Cell Lines with a Single Functional Isoform of the IP₃ Receptor

Abstract

Many agonists regulate cellular functions through surface receptors coupled by the phosphoinositide cascade to Са2+ mobilization. In unexcitable cells, the generation of Са2+ signals relies largely on Са2+ release from из Са2+ store localized in the endoplasmic reticulum (ER). In this system, IP3 receptors (IP3Rs), which are intracellular IP3-gated Са2+- channels, mediate controllable Ca2+ release from Ca2+ store in response to cell stimulation. A variety of factors embarrass both the analysis of a specific role for IP3Rs in cell physiology and detailing their regulatory mechanisms. Firstly, three genes encode IP3Rs, while cells usually express two or even all of them. Moreover, different IP3R isoforms are under control of distinct mechanisms. Yet, isoform-specific antagonists of IP3Rs have not been identified yet. Cell lines that express a single isoform appear to be an effective cellular model for studying regulatory mechanisms, pharmacology, and physiological role of I-P3R subtypes.
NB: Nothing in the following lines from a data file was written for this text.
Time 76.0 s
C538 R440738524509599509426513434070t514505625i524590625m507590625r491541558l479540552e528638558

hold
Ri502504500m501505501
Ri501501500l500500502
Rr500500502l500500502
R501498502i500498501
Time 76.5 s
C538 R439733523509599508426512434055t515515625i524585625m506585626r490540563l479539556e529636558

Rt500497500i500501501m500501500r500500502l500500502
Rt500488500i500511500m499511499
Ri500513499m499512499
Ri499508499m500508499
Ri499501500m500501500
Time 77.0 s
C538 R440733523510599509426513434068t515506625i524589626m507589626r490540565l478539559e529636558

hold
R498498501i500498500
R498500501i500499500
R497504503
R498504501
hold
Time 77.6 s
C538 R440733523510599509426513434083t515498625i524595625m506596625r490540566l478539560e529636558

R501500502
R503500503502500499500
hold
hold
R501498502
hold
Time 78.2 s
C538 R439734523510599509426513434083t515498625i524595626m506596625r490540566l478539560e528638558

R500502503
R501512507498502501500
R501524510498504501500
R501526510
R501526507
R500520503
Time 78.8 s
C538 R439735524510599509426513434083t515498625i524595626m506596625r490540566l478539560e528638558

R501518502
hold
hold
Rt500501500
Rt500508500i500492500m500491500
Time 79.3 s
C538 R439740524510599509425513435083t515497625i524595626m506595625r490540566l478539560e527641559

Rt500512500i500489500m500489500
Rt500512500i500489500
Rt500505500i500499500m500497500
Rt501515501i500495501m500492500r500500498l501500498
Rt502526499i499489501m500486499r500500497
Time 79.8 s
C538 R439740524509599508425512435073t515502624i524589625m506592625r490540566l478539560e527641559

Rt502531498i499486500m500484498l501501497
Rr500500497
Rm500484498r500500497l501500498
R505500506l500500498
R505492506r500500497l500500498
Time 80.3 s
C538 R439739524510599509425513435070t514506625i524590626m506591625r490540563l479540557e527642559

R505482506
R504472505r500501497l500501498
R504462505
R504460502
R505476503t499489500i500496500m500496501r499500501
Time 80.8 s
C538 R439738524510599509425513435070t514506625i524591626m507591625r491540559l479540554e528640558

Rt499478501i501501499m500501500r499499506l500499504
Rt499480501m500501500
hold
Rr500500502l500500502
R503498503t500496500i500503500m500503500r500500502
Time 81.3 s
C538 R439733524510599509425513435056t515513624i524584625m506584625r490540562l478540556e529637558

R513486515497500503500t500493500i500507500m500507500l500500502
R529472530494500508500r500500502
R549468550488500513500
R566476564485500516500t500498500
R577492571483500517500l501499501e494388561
Here we employed the CRISPR/Cas9 technology to inactivate genes of IP3Rs in cells of the HEK-293 line, which express all three isoforms. Several monoclones of genetically modified HEK-293 were obtained, and those containing biallelic inactivation mutation in two IP3R genes were identified. Finally, three monoclonal cell lines, each containing the only functional IP3R isoform, were generated. These cellular models can be used to evaluate a role for IP3R of a particular subtype in agonist-induced Ca2+ signaling as well as for the analysis of their regulatory mechanisms.